Read Get Moving with Alveo: Example 4 Parallelizing the Data Path

Full source for the examples in this article can be found here: https://github.com/xilinx/get_moving_with_alveo

Overview

Looking back at the previous example, once the data grew beyond a certain size the transfer of data into and out of our application started to become the bottleneck.  Given that the transfer over PCIe will generally take a relatively fixed amount of time, you might be tempted to create four instances of the wide_vadd kernel and enqueue them all to chew through the large buffer in parallel.

This is actually the traditional GPU model - batch a bunch of data over PCIe to the high-bandwidth memory, and then process it in very wide patterns across an array of embedded processors.

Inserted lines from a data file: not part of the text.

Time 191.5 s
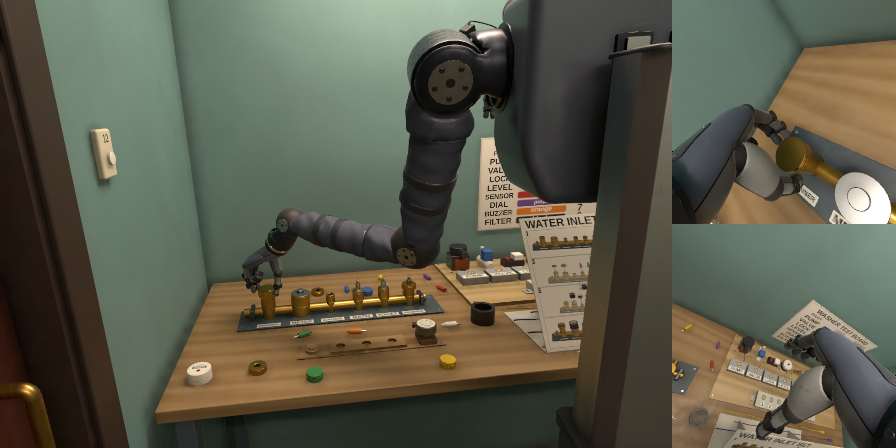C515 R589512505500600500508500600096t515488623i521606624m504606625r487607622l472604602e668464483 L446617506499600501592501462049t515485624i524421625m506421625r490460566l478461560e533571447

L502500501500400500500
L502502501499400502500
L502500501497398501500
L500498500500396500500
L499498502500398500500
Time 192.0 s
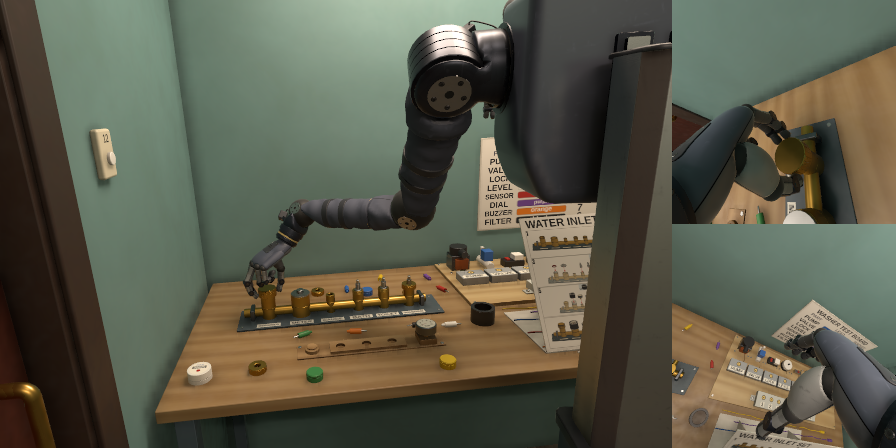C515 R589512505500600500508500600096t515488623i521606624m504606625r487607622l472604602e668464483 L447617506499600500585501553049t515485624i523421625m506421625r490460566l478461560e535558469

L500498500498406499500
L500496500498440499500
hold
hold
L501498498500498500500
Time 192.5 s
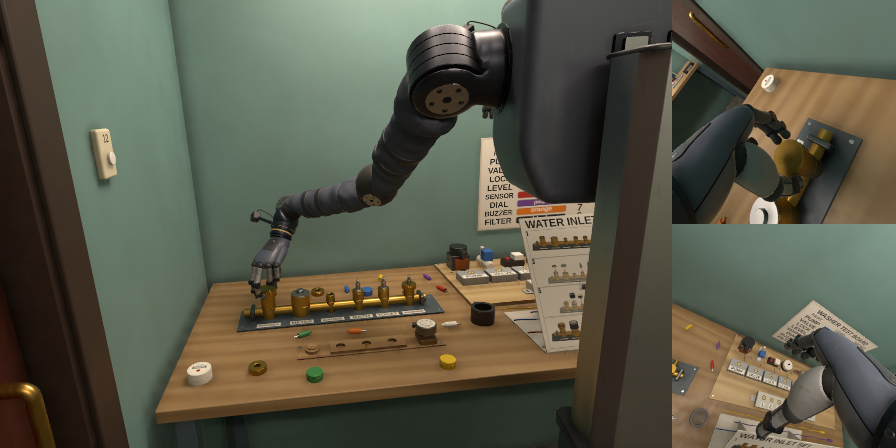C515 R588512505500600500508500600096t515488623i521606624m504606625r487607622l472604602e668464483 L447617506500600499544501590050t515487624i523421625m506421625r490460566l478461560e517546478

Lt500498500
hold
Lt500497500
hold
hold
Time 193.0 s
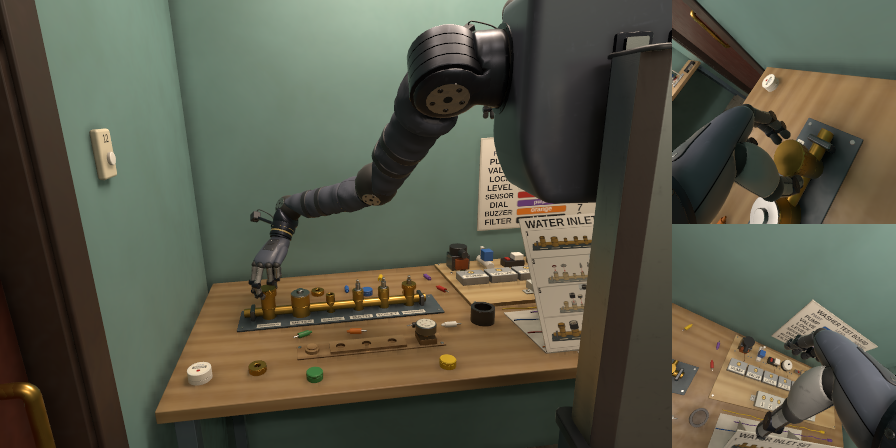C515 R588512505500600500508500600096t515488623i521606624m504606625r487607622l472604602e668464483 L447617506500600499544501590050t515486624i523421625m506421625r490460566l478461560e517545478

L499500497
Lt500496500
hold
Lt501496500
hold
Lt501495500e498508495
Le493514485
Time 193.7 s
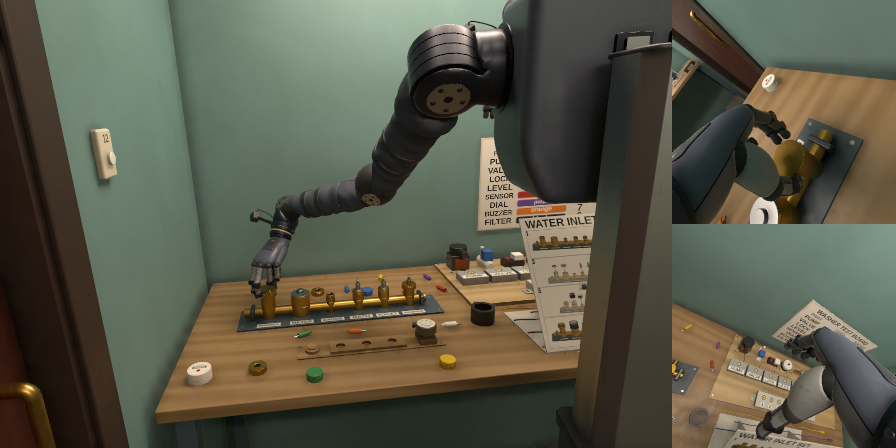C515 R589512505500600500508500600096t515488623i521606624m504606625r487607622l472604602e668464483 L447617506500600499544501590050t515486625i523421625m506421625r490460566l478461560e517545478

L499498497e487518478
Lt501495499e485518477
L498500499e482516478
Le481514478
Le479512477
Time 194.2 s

In an FPGA we generally want to solve that problem differently.   If we have a kernel capable of consuming a full 512 bits of data on each tick of the clock, our biggest problem isn’t parallelization, it’s feeding its voracious appetite.  If we’re bursting data to and from DDR we can very easily hit our bandwidth cap. Putting multiple cores in parallel and operating continually on the same buffer all but ensures we’ll run into bandwidth contention.  That will actually have the opposite of the desired effect - our cores will all run slower.

So what should we do?  Remember that the wide_vadd kernel is actually a bad candidate for acceleration in the first place.  The computation is so simple we can’t really take advantage of the parallelism of an FPGA.  Fundamentally there’s not too much you can do when your algorithm boils down to A+B.  But it does let us show a few techniques optimizing around something that’s about as algorithmically simple as it gets.

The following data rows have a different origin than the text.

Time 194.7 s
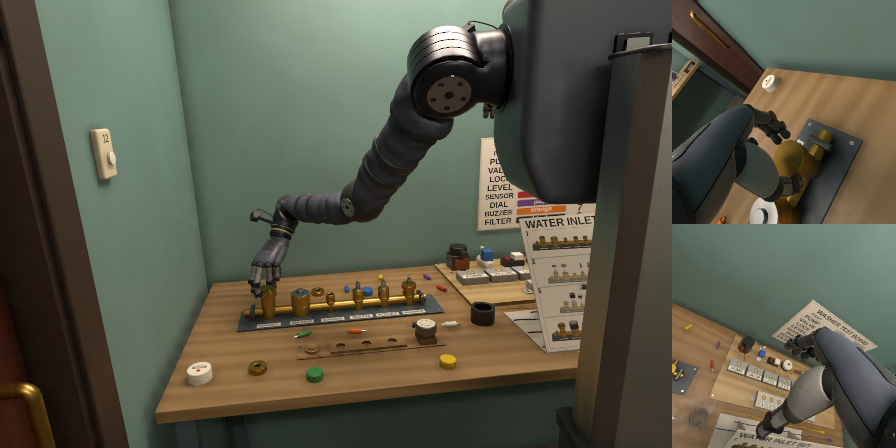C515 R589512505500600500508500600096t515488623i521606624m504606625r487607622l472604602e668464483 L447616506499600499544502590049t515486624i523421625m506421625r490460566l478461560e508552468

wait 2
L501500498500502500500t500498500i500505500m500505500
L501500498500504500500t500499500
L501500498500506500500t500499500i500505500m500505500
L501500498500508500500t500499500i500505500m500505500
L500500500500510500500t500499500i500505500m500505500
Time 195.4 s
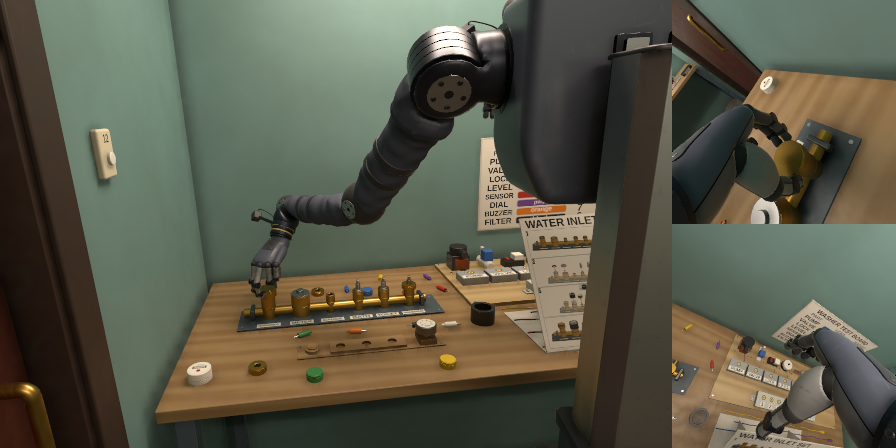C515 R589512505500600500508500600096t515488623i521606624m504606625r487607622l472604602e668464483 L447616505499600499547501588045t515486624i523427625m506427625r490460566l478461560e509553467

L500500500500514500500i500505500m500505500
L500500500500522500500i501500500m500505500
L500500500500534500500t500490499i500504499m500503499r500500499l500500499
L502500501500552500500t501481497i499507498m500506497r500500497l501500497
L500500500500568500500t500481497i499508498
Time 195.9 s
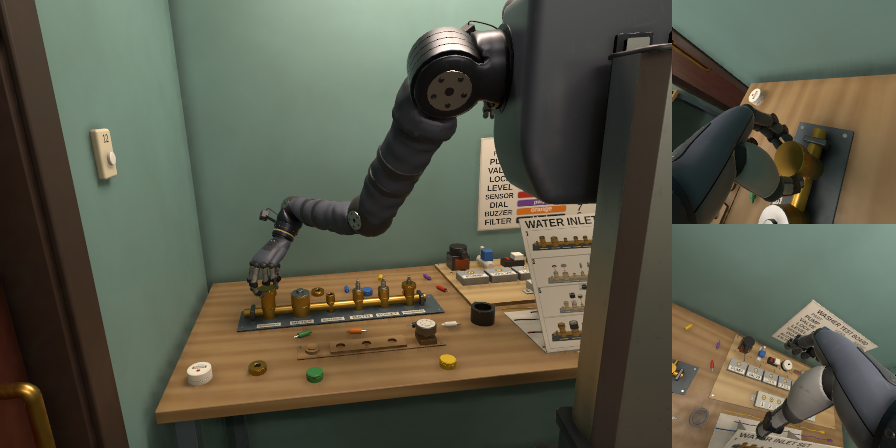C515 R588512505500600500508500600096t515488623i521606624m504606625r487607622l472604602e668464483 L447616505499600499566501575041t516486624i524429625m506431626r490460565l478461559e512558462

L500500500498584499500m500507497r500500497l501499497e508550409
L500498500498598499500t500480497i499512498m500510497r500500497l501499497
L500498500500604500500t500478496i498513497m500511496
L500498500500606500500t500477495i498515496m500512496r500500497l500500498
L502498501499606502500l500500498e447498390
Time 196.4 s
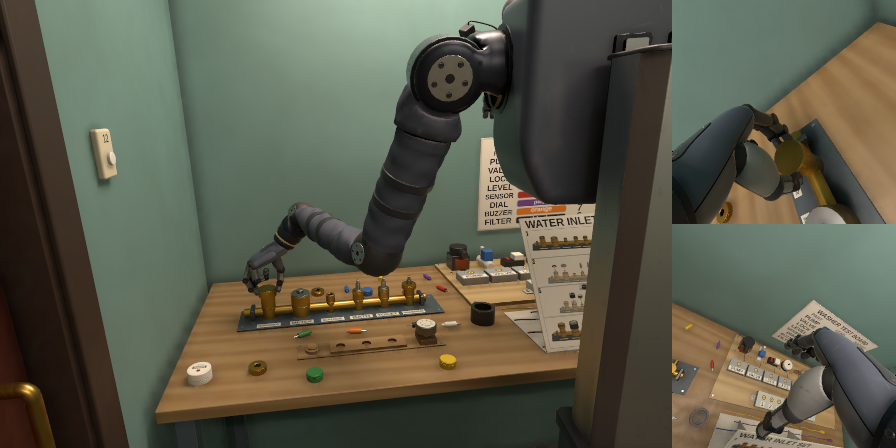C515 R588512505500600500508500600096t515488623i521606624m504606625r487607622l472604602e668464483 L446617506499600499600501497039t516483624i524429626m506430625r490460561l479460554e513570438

To that end we’ve actually been a bit tricky with our hardware design for the wide_vadd kernel.  Instead of just consuming the data raw off of the bus, we’re buffering the data internally a bit using the FPGA block RAM (which is fundamentally an extremely fast SRAM) and then performing the computation.  As a result we can absorb a little time between successive bursts, and we’ll use that to our advantage.

Remember that we’ve split our interfaces across multiple DDR banks, as shown in figure 3.3).  Since the PCIe bandwidth is much lower than the total bandwidth of any given DDR memory on the Alveo™ Data Center accelerator card, and we’re transferring data to two different DDR banks, we know we’ll have interleaving between the two.  And so, because we can “squeeze in between the cracks” as it were, we can start processing the data as it arrives instead of waiting for it to completely transfer, processing it, and then transferring it back.  We want to end up with something like figure 3.5.

Figure 3.5: Kernel Execution Timeline (Optimized)

By subdividing the buffer in this way and choosing an optimal number of subdivisions, we can balance execution and transfer times for our application and get significantly higher throughput.  Using the same hardware kernel, let’s take a look at what’s required to set this up in the host code.


Key Code

The algorithmic flow of the code will be mostly the same.  Before queueing up transfers, we’ll loop through the buffer and subdivide it.  We want to follow a few general rules, though.  First, we want to try to divide the buffer on aligned boundaries to keep transfers efficient, and second we want to make sure we’re not subdividing buffers when they’re so small that it makes no sense.  We’ll define a constant NUM_BUFS to set our number of buffers, and then write a new function to subdivide them as in listing 3.17.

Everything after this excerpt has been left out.